The headlong rush towards regionalism has gained new momentum in recent years. As the world witnesses the globe shrinking with the advancement of technology and the increasing interdependence states have upon one another, it is hard not to detect the numerous weaknesses and unaddressed atrocities that lay within the system of ‘globalized’ international relations. In this complex structure, we can’t place regional blocs and the current of regionalism separately. They are quite intermingled and yet distinct. The regional blocs have however fallen weak in opposing globalization. The failure of regional blocs to remain integrated or to economically-politically strengthen themselves has not let them stand against globalization. On the other hand, the number of countries globalizing is ever rising.

There are incidents of strong regionalism against globalization, like North American Free Trade Agreement’s (NAFTA) stabilization and increase of Mexico’s political and economic policies. A major weakness globalization embodies, is its inability to effectively address transnational security and political issues. Globalization is selective and while some gain profit from the implementation of neo-liberalist principles, others are found to suffer at their hands.

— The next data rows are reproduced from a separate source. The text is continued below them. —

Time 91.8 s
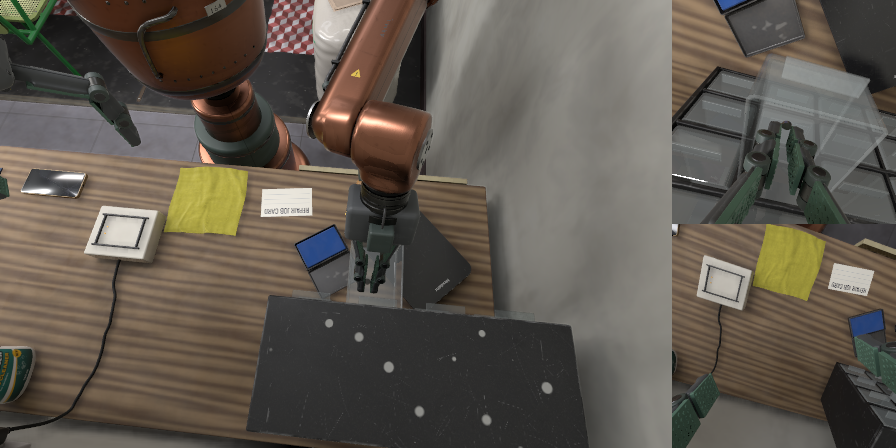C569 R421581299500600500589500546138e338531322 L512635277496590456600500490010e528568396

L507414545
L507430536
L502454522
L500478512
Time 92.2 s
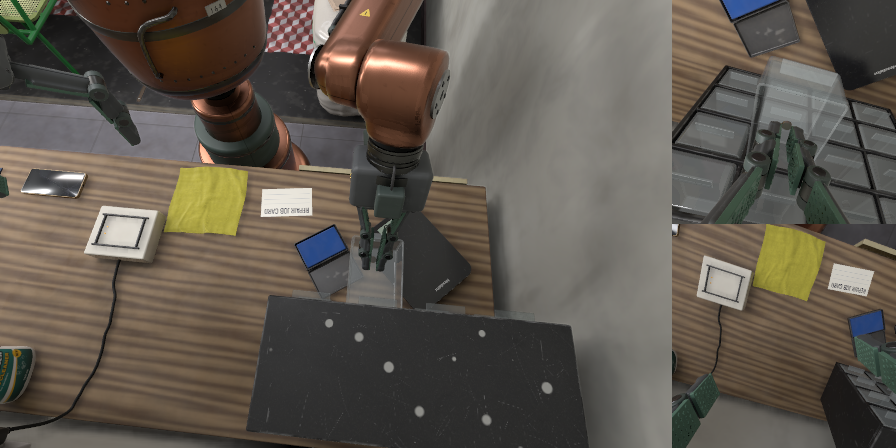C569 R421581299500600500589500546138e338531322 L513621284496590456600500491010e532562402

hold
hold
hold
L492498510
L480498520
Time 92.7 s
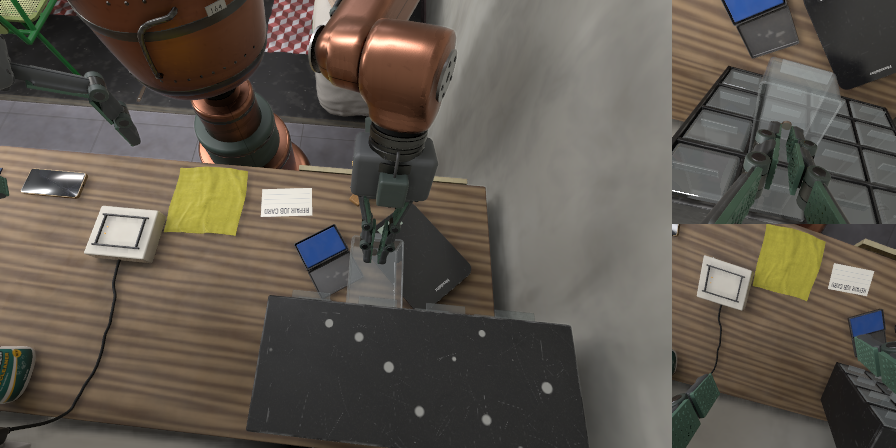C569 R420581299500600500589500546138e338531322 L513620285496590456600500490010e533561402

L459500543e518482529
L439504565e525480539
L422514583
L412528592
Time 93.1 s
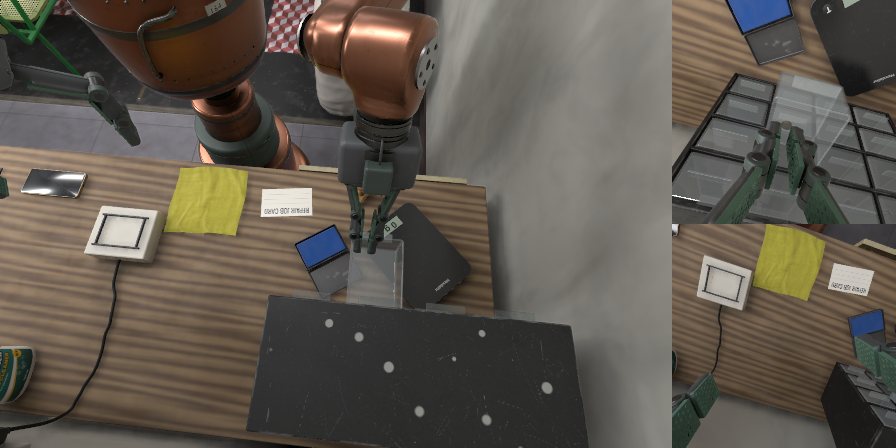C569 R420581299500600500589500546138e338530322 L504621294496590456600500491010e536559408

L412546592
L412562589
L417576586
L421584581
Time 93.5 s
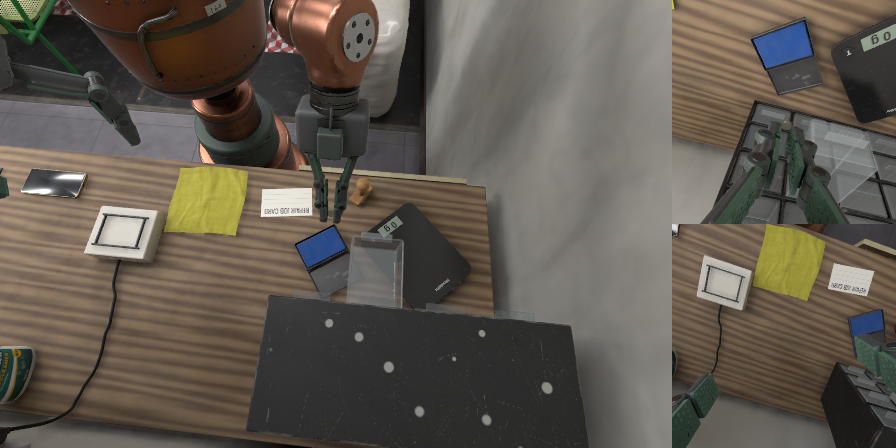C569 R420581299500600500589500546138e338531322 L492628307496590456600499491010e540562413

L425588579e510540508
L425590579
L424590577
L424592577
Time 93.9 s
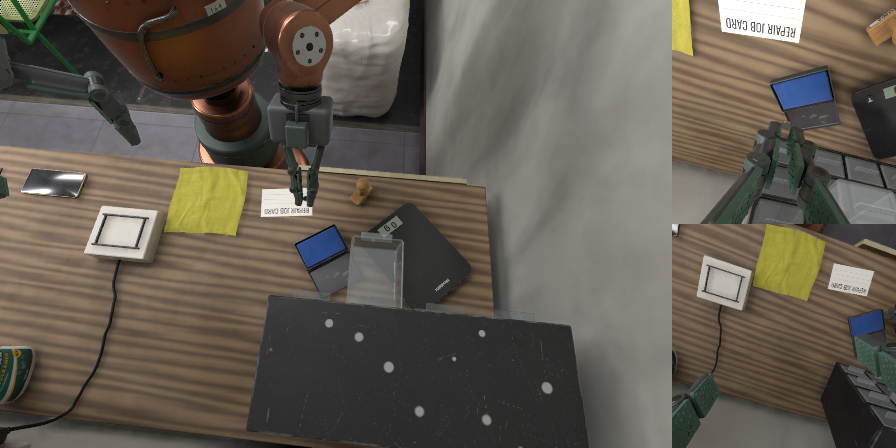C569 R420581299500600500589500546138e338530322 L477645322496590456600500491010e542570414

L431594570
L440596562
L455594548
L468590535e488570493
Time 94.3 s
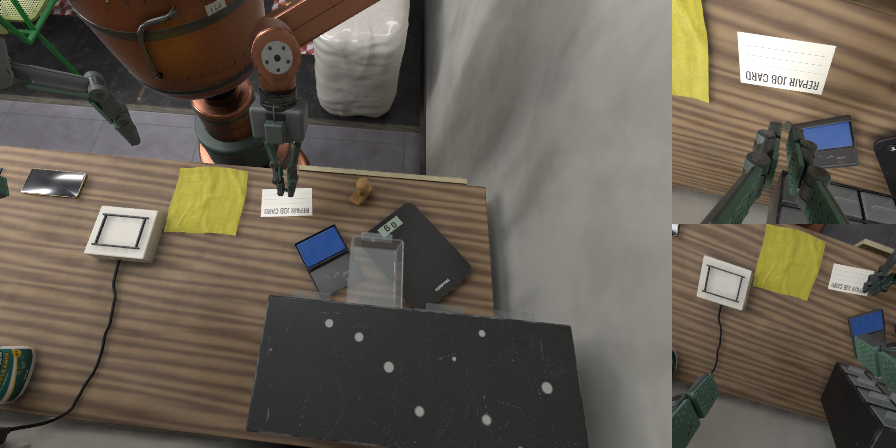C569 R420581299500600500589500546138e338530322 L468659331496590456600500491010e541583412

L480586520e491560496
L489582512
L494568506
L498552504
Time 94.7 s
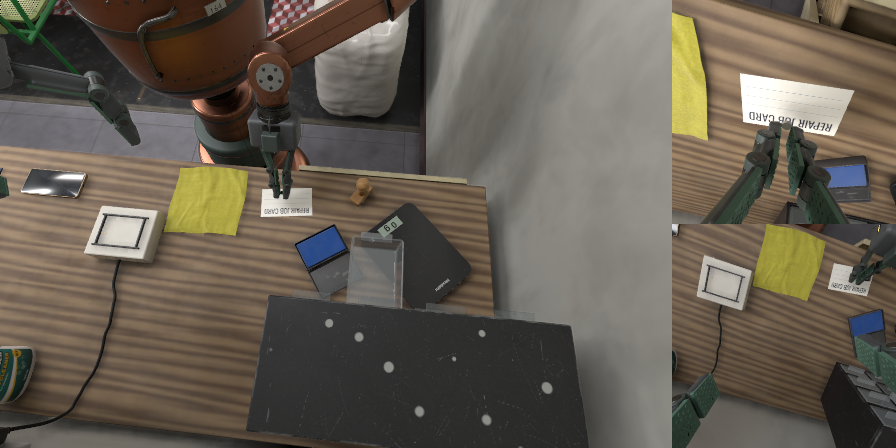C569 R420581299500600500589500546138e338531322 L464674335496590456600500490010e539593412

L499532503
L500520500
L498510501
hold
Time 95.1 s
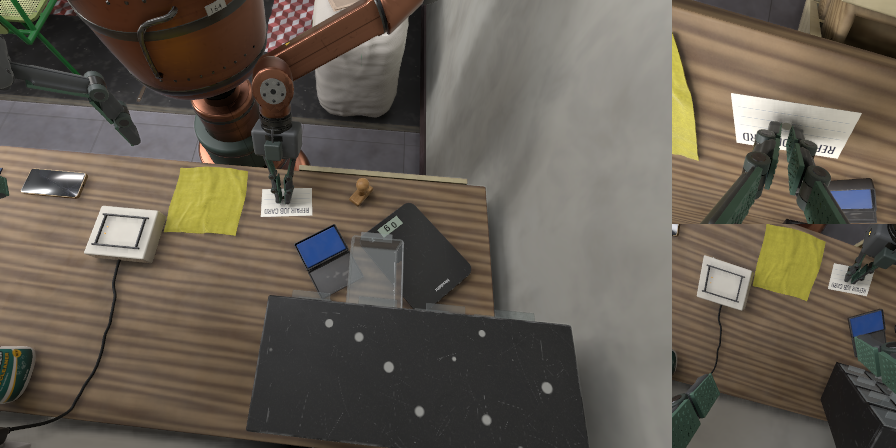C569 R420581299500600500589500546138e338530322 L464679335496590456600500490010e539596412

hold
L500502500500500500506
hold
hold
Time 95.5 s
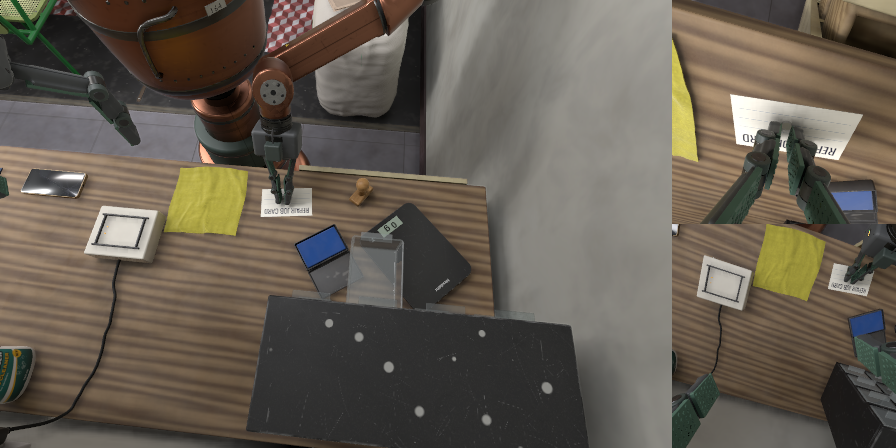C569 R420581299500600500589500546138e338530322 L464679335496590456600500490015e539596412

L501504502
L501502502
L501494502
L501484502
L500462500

Hence regional organizations have been created to address more local problems and to prevent foreign intervention. Besides security, globalization has failed in ensuring that multilateral political legislation be implemented throughout the world. For example, the Kyoto Protocol as well as the Climate Change Conference in Copenhagen implemented very few binding regulations in a world where globalization has made pollution transnational.

Regionalism has responded to cultural globalization through an increase in cultural identity and the rise of regionalist parties. With the increasing sense of regionalism growing in the world to essentially make up for the weaknesses modern globalization has failed to address, the question remains if the world is moving away from global unity. However, the buildup of regionalism is made only possible by the sheer width of the world that globalization encompasses and thus could not replace the system in which it exists. With multiple multilateral institutions holding regulations over regional bodies, it is very hard for globalization and international multilateral systems to be overturned. In addition, with the rise of interregionalism, or the pursuit of formalized intergovernmental relations with respect to relationships across distinct regions, the world is able to act cohesively on a larger scale.

In the face of weakly tamed globalizing world, it has been argued that states have responded through regionalizing in order to preserve economic, political, and cultural stability. It should be concluded that regionalist blocs have resulted mostly out of the current system’s inability to address ad hoc situations occurring in various fields throughout the world; not to mention, they have also resulted from the unpredictable future the globalizing world offers with its varying economics, political motivations, and cultural migrations. Although it could be argued that regionalism is simply placing the international system on a larger scale, the amount of stability and regulation that comes with regionalism is incomparable. Therefore, it has been properly argued that regionalism is in fact a building bloc of achieving global peace and cohesiveness through its more specified and regulative approach.